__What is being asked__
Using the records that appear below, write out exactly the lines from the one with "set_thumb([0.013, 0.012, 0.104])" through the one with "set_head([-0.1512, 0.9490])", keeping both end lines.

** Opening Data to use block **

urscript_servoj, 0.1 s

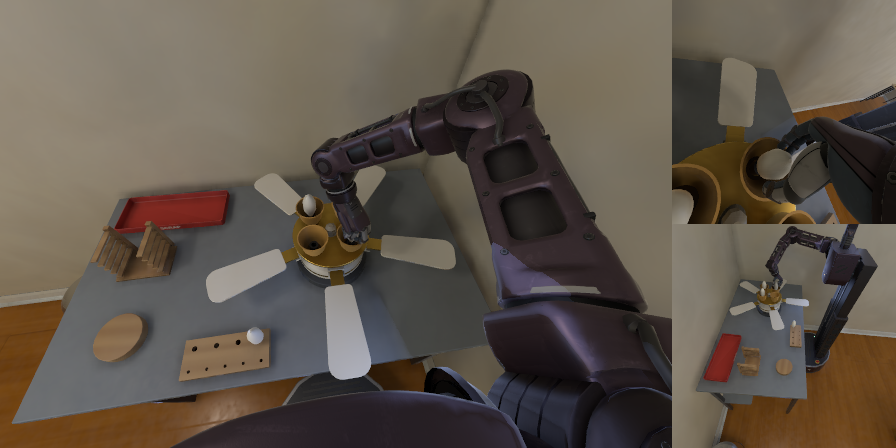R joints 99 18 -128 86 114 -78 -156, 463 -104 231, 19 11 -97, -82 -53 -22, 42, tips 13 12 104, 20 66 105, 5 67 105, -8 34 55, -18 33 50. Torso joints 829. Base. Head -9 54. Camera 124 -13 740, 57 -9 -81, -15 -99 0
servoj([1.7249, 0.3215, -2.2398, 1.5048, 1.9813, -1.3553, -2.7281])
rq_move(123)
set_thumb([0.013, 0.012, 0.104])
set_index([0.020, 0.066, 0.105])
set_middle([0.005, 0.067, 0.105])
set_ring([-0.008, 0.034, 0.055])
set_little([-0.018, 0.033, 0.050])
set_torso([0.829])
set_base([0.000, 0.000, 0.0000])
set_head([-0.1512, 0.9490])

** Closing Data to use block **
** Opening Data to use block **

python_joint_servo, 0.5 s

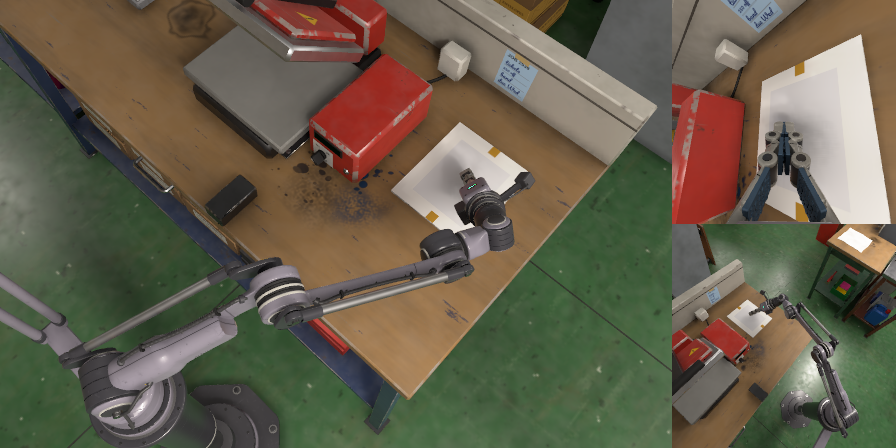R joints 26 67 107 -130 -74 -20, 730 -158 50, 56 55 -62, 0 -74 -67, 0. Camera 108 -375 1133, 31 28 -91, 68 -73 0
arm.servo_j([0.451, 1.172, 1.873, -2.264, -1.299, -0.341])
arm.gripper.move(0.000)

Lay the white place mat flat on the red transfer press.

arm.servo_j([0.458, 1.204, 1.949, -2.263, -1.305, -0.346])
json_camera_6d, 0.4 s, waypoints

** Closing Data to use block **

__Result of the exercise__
set_thumb([0.013, 0.012, 0.104])
set_index([0.020, 0.066, 0.105])
set_middle([0.005, 0.067, 0.105])
set_ring([-0.008, 0.034, 0.055])
set_little([-0.018, 0.033, 0.050])
set_torso([0.829])
set_base([0.000, 0.000, 0.0000])
set_head([-0.1512, 0.9490])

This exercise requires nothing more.